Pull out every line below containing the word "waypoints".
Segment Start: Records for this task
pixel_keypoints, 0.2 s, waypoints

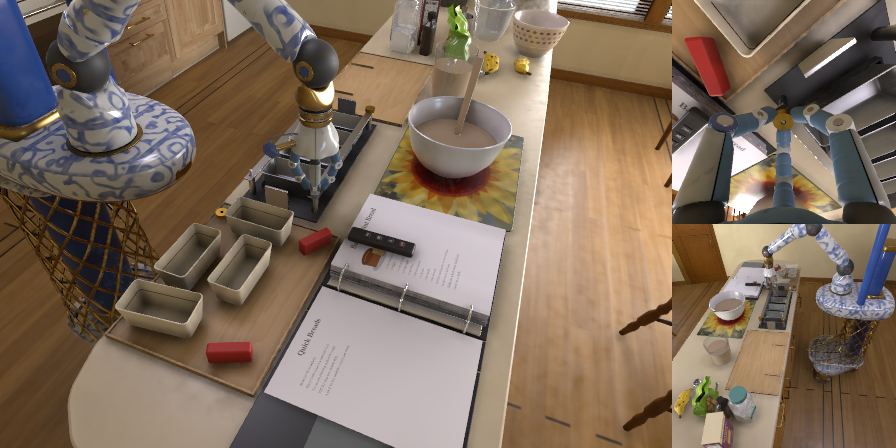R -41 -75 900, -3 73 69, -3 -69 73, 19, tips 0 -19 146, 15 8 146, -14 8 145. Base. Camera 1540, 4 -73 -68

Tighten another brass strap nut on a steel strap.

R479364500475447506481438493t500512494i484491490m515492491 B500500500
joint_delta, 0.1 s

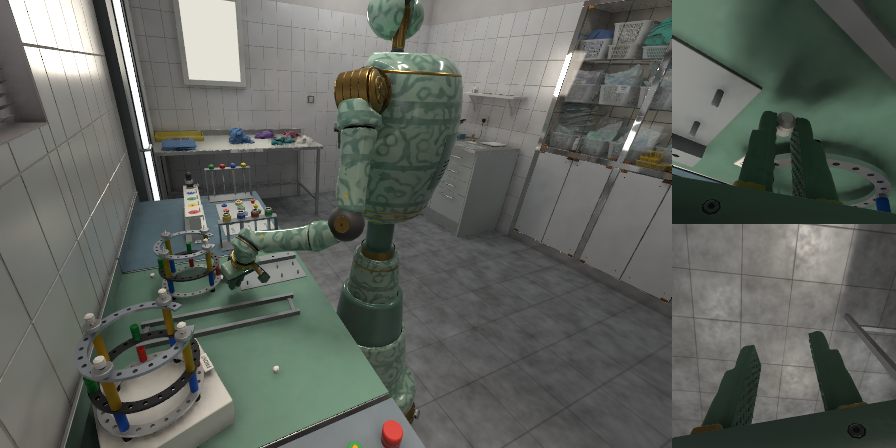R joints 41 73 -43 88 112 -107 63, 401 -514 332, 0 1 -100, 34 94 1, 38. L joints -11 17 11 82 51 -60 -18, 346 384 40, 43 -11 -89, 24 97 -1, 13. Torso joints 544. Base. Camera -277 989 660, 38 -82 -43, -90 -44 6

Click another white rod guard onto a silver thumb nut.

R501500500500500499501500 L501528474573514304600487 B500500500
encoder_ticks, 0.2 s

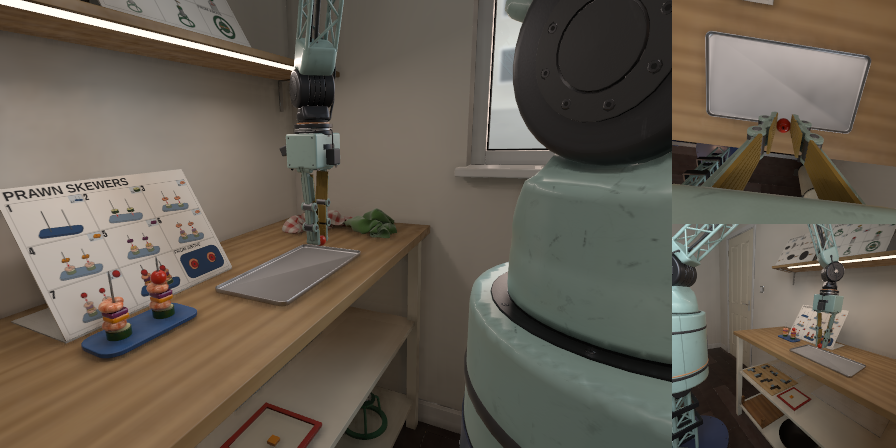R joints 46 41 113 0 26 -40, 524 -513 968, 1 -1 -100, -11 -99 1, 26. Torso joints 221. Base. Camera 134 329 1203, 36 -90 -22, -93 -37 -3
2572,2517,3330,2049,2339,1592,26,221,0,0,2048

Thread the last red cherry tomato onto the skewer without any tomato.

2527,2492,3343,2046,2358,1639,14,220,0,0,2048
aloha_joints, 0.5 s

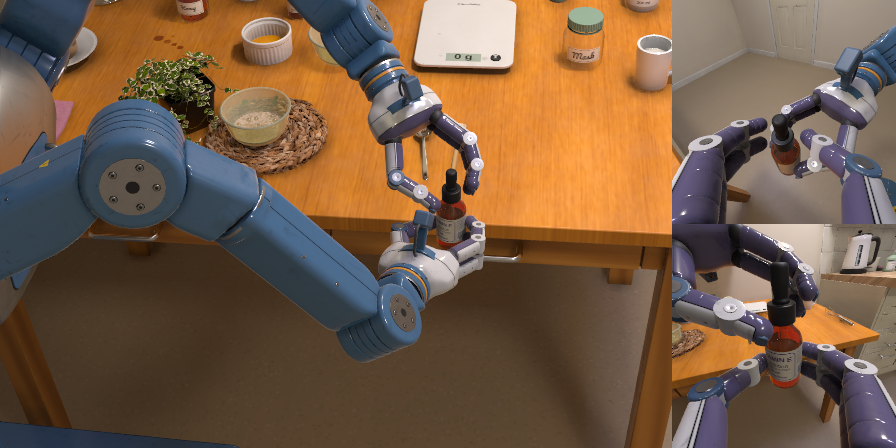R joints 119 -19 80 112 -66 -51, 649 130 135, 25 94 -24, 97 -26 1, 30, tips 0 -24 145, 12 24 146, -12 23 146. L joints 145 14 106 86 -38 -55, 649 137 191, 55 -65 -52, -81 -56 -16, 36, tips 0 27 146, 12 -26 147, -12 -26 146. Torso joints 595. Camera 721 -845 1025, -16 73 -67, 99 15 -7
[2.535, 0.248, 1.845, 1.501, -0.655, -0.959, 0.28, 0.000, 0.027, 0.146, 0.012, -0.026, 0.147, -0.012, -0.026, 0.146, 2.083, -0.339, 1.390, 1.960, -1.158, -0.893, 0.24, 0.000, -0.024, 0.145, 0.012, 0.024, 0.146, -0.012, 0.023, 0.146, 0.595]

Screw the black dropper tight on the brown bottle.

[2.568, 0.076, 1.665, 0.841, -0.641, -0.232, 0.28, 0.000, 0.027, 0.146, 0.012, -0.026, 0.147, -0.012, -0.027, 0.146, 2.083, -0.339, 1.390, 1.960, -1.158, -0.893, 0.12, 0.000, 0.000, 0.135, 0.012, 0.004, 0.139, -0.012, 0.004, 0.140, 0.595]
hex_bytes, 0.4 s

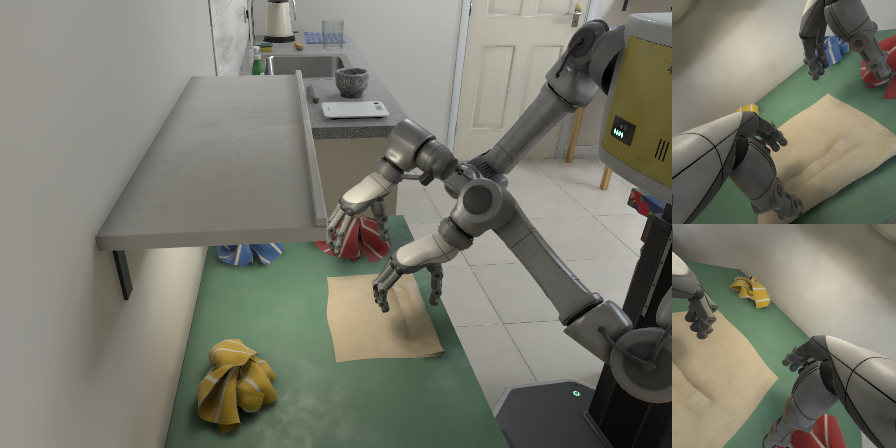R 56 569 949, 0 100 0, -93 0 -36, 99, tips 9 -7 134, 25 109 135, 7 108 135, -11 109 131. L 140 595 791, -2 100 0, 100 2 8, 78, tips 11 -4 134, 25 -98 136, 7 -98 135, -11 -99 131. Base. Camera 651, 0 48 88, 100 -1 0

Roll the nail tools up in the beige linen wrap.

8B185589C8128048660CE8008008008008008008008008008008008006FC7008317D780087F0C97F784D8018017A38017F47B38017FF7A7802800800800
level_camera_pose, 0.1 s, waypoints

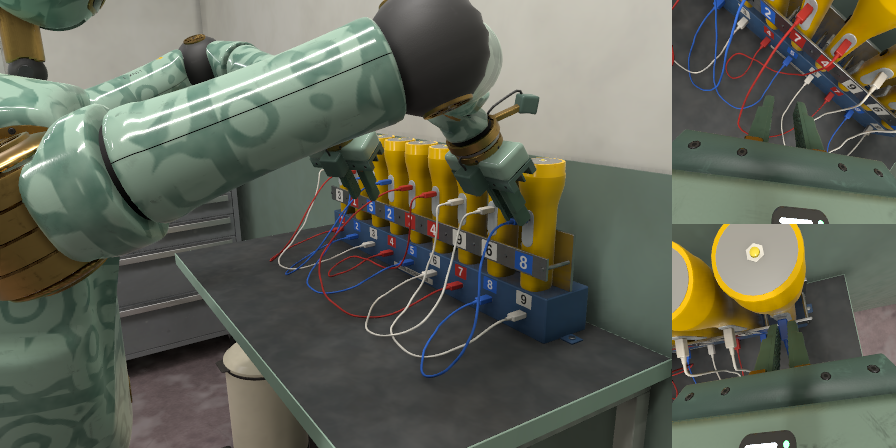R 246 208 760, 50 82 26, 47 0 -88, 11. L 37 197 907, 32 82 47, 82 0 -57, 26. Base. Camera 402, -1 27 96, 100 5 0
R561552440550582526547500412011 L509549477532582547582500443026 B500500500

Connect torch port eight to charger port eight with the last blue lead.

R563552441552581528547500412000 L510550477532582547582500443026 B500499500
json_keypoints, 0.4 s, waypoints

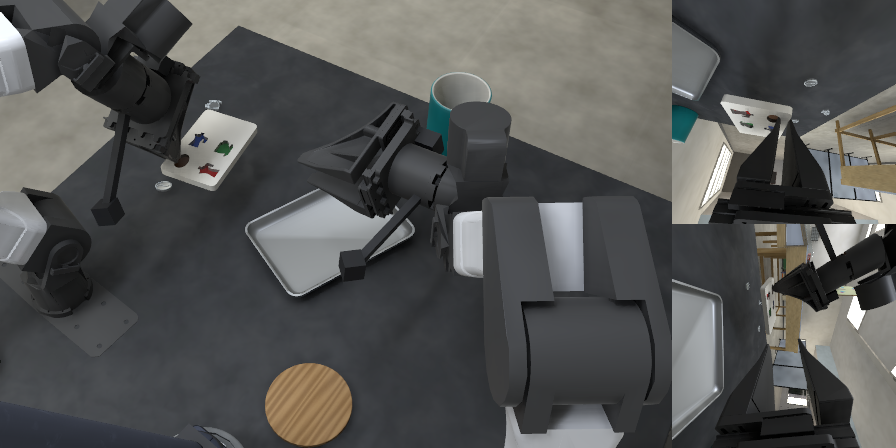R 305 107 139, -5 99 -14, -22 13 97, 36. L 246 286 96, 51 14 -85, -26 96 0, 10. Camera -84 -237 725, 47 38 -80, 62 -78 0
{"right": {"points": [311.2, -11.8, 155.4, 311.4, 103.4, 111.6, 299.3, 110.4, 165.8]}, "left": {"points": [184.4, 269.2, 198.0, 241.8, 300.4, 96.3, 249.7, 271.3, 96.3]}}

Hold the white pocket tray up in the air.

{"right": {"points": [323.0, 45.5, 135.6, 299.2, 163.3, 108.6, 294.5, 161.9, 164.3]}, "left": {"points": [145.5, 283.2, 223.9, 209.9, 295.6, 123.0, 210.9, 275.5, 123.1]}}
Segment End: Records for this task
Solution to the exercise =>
pixel_keypoints, 0.2 s, waypoints
level_camera_pose, 0.1 s, waypoints
json_keypoints, 0.4 s, waypoints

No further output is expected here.